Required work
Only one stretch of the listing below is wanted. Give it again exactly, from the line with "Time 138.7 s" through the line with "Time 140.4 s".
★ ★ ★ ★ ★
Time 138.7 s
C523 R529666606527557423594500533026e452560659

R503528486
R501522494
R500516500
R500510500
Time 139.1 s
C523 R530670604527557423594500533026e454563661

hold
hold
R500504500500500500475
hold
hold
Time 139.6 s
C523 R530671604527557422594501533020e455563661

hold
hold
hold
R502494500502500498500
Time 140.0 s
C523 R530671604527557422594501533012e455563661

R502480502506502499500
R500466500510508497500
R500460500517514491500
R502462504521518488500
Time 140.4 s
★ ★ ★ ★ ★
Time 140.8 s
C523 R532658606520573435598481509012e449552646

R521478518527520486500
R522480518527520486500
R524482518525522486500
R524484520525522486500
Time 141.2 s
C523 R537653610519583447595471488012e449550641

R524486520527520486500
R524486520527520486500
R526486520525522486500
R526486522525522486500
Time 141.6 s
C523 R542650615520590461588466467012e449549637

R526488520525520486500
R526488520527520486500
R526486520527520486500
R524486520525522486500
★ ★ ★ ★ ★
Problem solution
Time 138.7 s
C523 R529666606527557423594500533026e452560659

R503528486
R501522494
R500516500
R500510500
Time 139.1 s
C523 R530670604527557423594500533026e454563661

hold
hold
R500504500500500500475
hold
hold
Time 139.6 s
C523 R530671604527557422594501533020e455563661

hold
hold
hold
R502494500502500498500
Time 140.0 s
C523 R530671604527557422594501533012e455563661

R502480502506502499500
R500466500510508497500
R500460500517514491500
R502462504521518488500
Time 140.4 s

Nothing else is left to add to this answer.